Para colmo de males, la iglesia en la última década se ha visto cooptada por los mismos algoritmos de polarización social que a su paso han destrozado, simplificado y deshumanizado todo. El eslogan de la “batalla cultural” destronó el mandato de ser sal y luz. Los matices y sutilezas, en vez de ser apreciados y reivindicados, son vistos como algo tibio y potencialmente peligroso.
Cada vez hay menos espacio para gente en la frontera. En eso pensaba al leer las palabras que le dedicó Dante Gebel a Ulises.[2] Cada vez hay menos lugar para la sutileza, la picardía, la irreverencia y el desenfado de una propuesta definitivamente cristiana e intrépidamente artística como No es cuestión de suerte.
Puentes para madurar
Ulises volvió a casa, como al final de la guerra de Troya. Su muerte no lo idealiza, pero me invita a meditar en su legado como artista y en la necesidad de un cristianismo que ofrezca puentes ahí donde el espíritu de la época solo quiere construir trincheras.
«Guardarnos en el castillo, jugar a lo seguro y evitar la frontera nos vuelve aburridos, predecibles, irrelevantes. Terminamos hablándonos a nosotros mismos».
Lucas Magnin, en memoria de Ulises Eyherebide.

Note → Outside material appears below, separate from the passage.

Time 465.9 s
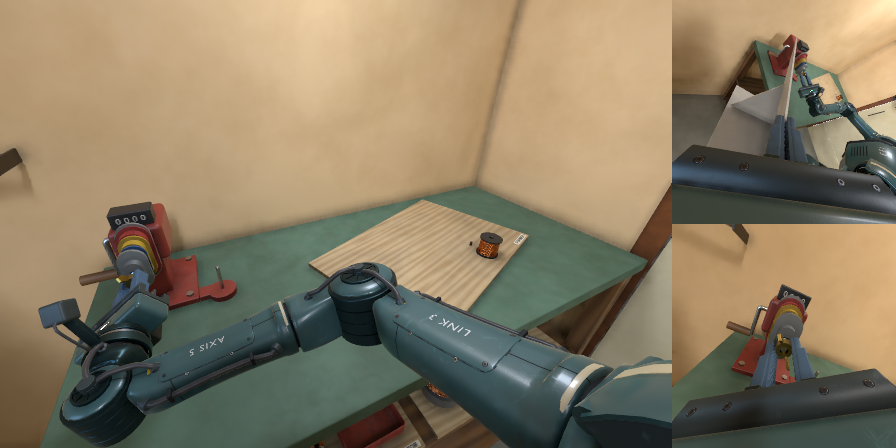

La socióloga Mariela Mosqueira —especializada en diversidad religiosa y autora de Santa rebeldía. Juventudes evangélicas en el Gran Buenos Aires (2022)— escribió en Twitter hace unos días algo que sintetiza muchas cosas:
¿Por qué la voz de Ulises es para mí el epítome de las juventudes evangélicas? Durante toda mi investigación su voz, su imagen y su mensaje aparecían una y otra vez en cada entrevista que realicé, en cada archivo que revisé, en cada evento (recital, campamento, congreso) que registré. Ulises no solo fue un “rockstar” cristiano, sino que fue un revolucionario de la experiencia cristiana en América Latina. Con su inconformismo, creó formas innovadoras de comunicar la fe a las nuevas generaciones y, lo más destacado, habilitó una nueva sensibilidad estética de conexión con lo sagrado. Testimonios de conversión o retorno a la fe a través de su música sobran… definitivamente. Ulises fue el “puente para madurar” que las juventudes evangélicas eligieron para vivir y extender su fe “hasta lo último de la tierra”.[3]
Guardarnos en el castillo, jugar a lo seguro y evitar la frontera nos vuelve aburridos, predecibles, irrelevantes. Terminamos hablándonos a nosotros mismos. Se diluye la dimensión de sorpresa, aventura y pasión que hace falta no solo para crear una obra de arte potente, sino también para hacer algo tan arriesgado y existencial como seguir a Cristo. Quizás parte del motivo por el cual los exvangélicos van en aumento tenga que ver justamente con este deseo de cerrar filas hasta el punto de la asfixia.
Qué hermoso sería que, como una especie de pogo espiritual de despedida, el legado teológico de Rescate vuelva a movilizar sensibilidades, estructuras y comunidades para que, si nos dan a elegir, elijamos quedarnos.